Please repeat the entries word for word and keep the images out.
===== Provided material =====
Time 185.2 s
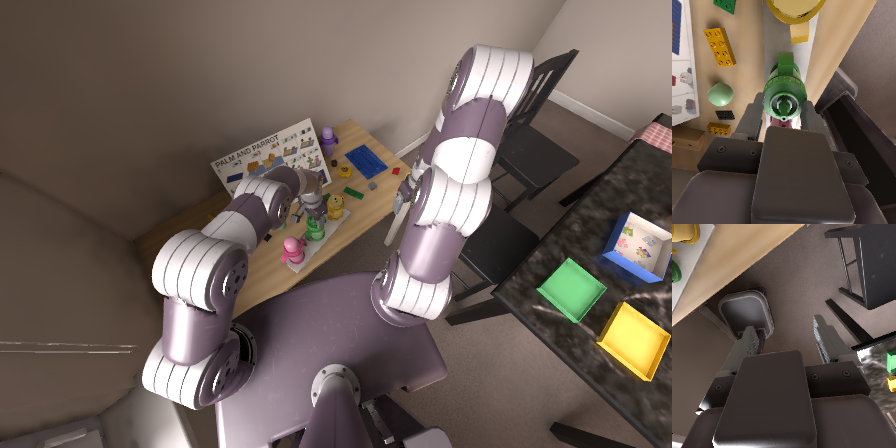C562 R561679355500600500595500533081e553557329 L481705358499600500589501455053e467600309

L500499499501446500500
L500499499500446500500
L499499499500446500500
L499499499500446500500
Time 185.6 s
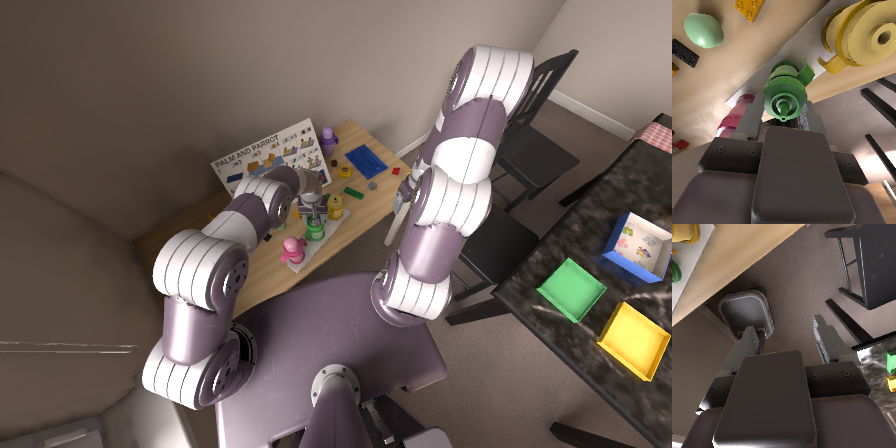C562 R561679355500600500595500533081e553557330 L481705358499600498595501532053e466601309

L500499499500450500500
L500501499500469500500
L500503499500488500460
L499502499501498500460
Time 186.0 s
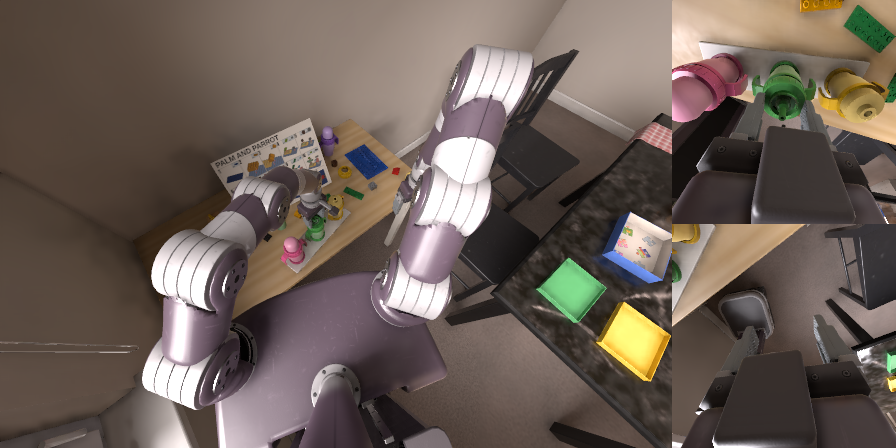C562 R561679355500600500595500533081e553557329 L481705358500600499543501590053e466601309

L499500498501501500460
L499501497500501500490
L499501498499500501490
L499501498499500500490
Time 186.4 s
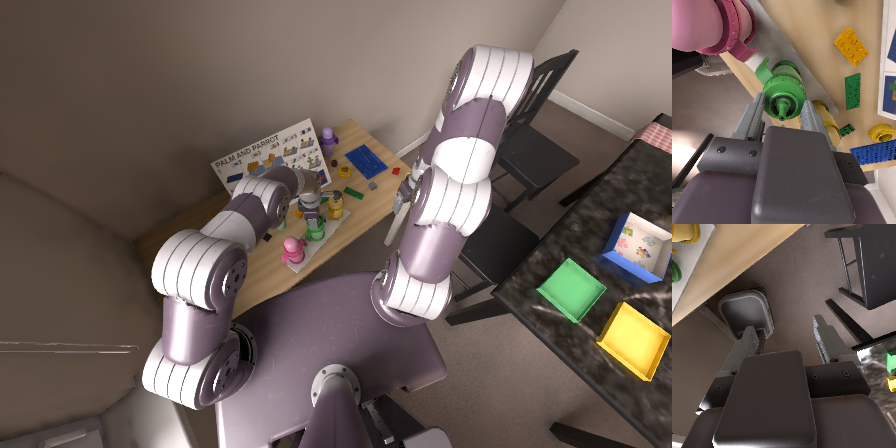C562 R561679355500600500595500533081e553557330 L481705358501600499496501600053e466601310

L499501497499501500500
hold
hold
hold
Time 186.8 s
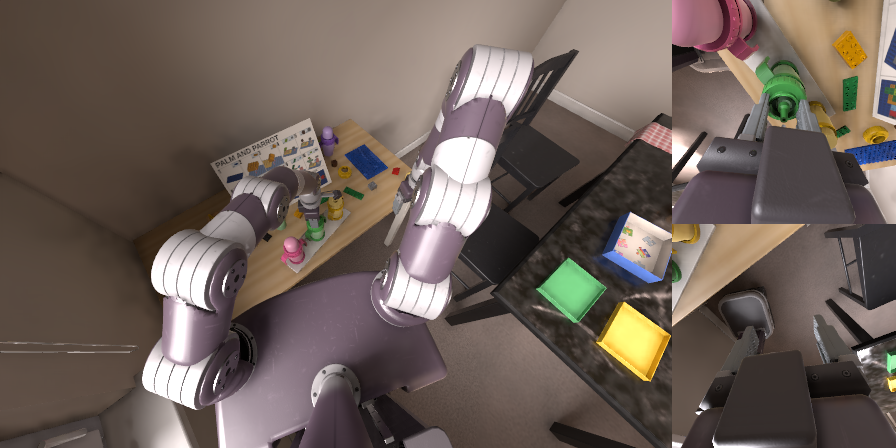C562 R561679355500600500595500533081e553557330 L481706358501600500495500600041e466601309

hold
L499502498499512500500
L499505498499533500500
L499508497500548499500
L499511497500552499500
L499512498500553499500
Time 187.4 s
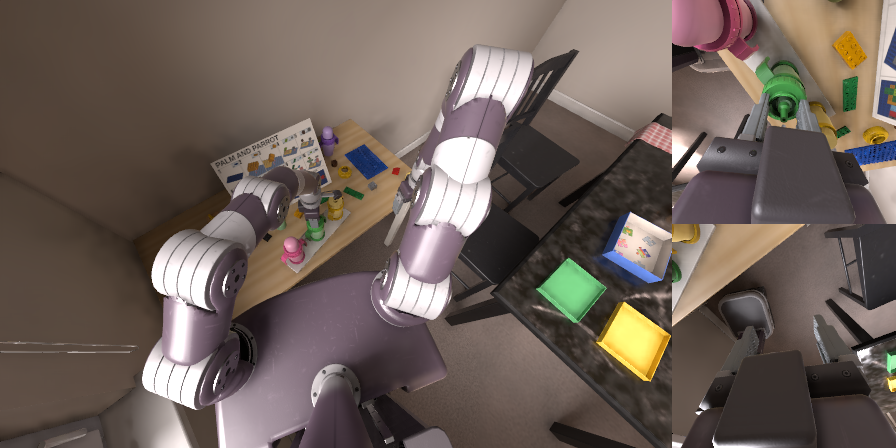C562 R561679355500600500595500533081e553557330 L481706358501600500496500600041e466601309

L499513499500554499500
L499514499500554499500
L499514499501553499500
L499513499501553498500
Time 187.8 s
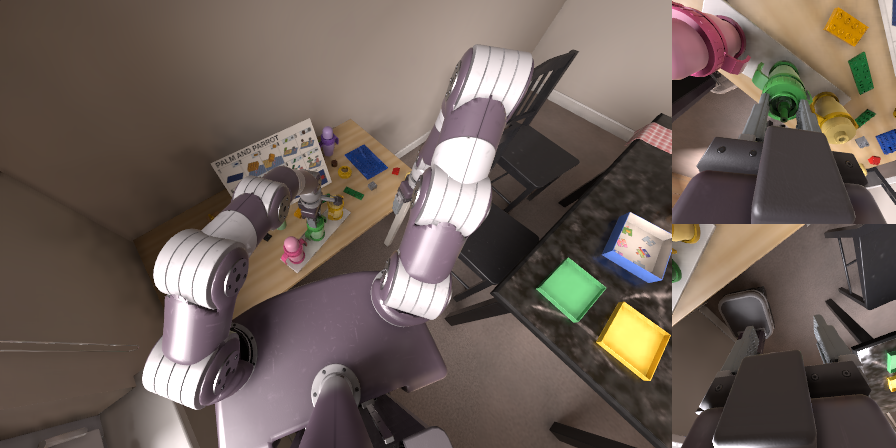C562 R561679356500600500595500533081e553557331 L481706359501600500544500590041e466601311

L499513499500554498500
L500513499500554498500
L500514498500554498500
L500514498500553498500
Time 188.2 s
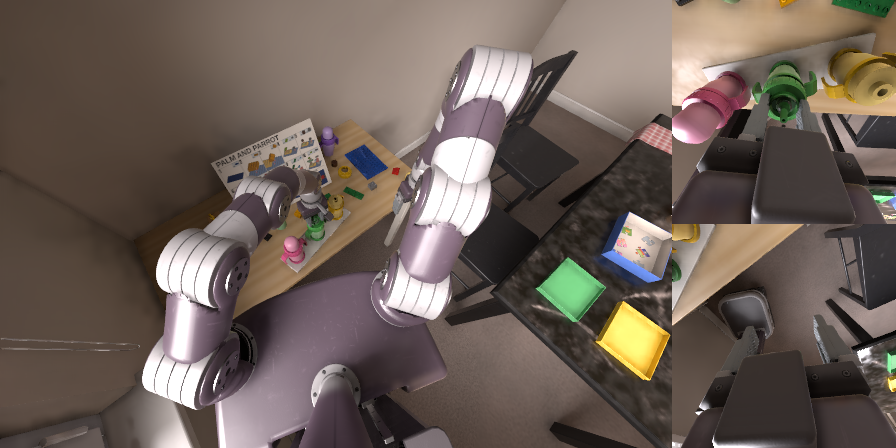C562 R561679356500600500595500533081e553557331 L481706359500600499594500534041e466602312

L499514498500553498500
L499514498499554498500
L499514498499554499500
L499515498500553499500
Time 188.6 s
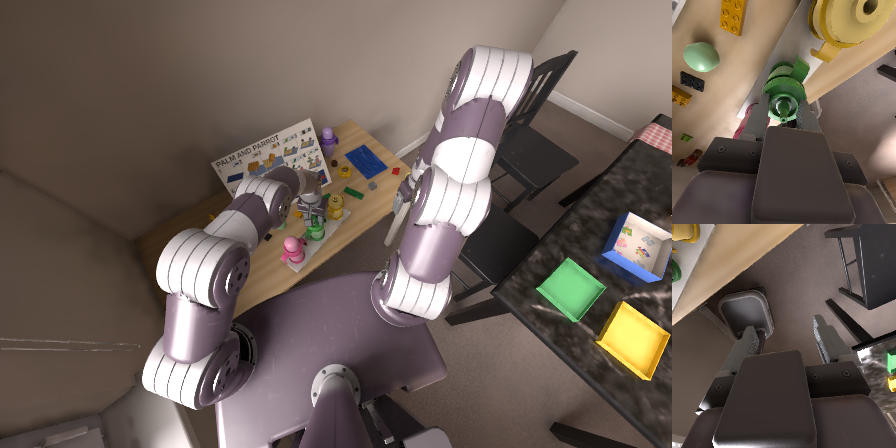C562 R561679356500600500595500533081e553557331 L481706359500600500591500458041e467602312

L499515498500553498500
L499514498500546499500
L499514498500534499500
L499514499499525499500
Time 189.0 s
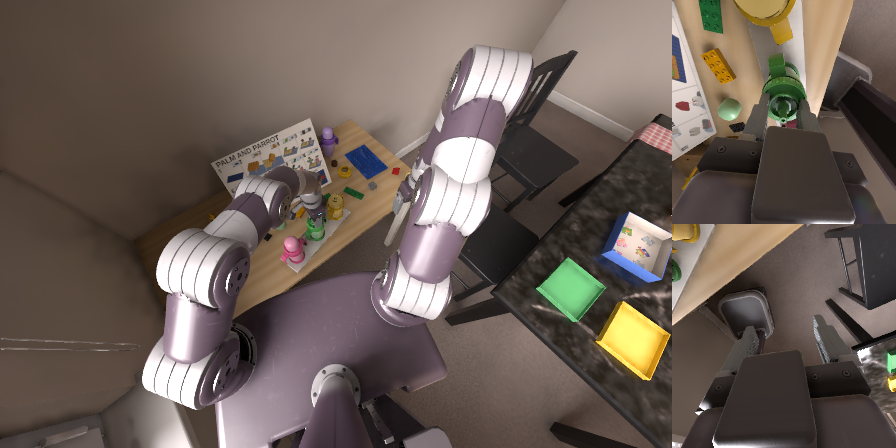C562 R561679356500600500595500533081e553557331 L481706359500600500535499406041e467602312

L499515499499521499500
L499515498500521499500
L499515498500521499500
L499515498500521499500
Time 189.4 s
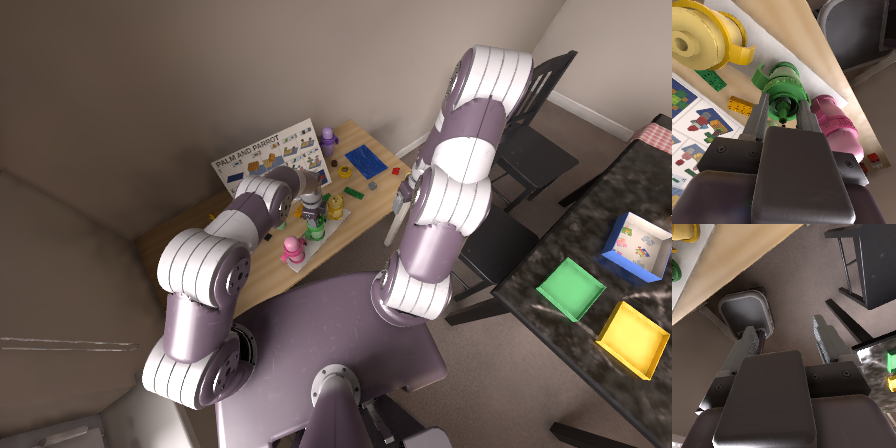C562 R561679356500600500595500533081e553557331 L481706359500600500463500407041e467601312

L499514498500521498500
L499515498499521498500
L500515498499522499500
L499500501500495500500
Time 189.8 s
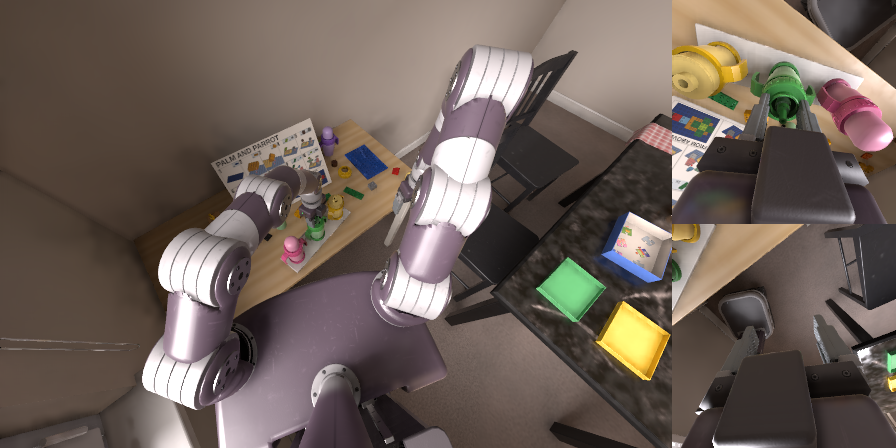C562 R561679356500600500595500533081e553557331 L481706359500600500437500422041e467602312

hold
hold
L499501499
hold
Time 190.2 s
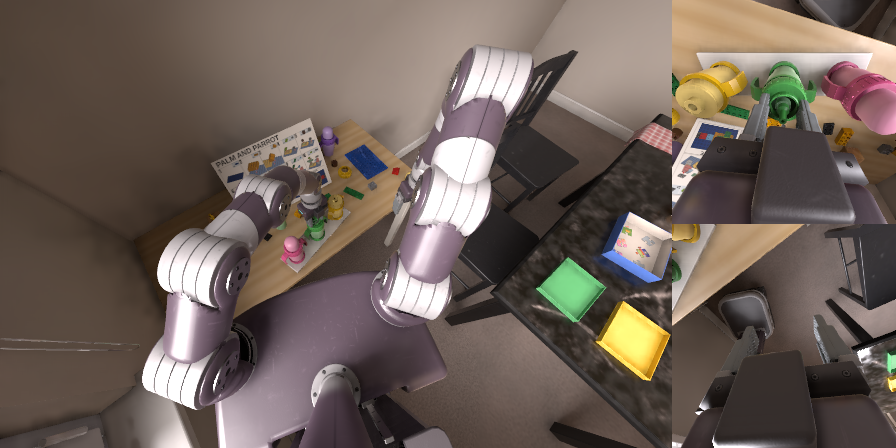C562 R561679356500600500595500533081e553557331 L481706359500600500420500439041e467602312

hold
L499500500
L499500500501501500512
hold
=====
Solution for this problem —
Time 185.2 s
C562 R561679355500600500595500533081e553557329 L481705358499600500589501455053e467600309

L500499499501446500500
L500499499500446500500
L499499499500446500500
L499499499500446500500
Time 185.6 s
C562 R561679355500600500595500533081e553557330 L481705358499600498595501532053e466601309

L500499499500450500500
L500501499500469500500
L500503499500488500460
L499502499501498500460
Time 186.0 s
C562 R561679355500600500595500533081e553557329 L481705358500600499543501590053e466601309

L499500498501501500460
L499501497500501500490
L499501498499500501490
L499501498499500500490
Time 186.4 s
C562 R561679355500600500595500533081e553557330 L481705358501600499496501600053e466601310

L499501497499501500500
hold
hold
hold
Time 186.8 s
C562 R561679355500600500595500533081e553557330 L481706358501600500495500600041e466601309

hold
L499502498499512500500
L499505498499533500500
L499508497500548499500
L499511497500552499500
L499512498500553499500
Time 187.4 s
C562 R561679355500600500595500533081e553557330 L481706358501600500496500600041e466601309

L499513499500554499500
L499514499500554499500
L499514499501553499500
L499513499501553498500
Time 187.8 s
C562 R561679356500600500595500533081e553557331 L481706359501600500544500590041e466601311

L499513499500554498500
L500513499500554498500
L500514498500554498500
L500514498500553498500
Time 188.2 s
C562 R561679356500600500595500533081e553557331 L481706359500600499594500534041e466602312

L499514498500553498500
L499514498499554498500
L499514498499554499500
L499515498500553499500
Time 188.6 s
C562 R561679356500600500595500533081e553557331 L481706359500600500591500458041e467602312

L499515498500553498500
L499514498500546499500
L499514498500534499500
L499514499499525499500
Time 189.0 s
C562 R561679356500600500595500533081e553557331 L481706359500600500535499406041e467602312

L499515499499521499500
L499515498500521499500
L499515498500521499500
L499515498500521499500
Time 189.4 s
C562 R561679356500600500595500533081e553557331 L481706359500600500463500407041e467601312

L499514498500521498500
L499515498499521498500
L500515498499522499500
L499500501500495500500
Time 189.8 s
C562 R561679356500600500595500533081e553557331 L481706359500600500437500422041e467602312

hold
hold
L499501499
hold
Time 190.2 s
C562 R561679356500600500595500533081e553557331 L481706359500600500420500439041e467602312

hold
L499500500
L499500500501501500512
hold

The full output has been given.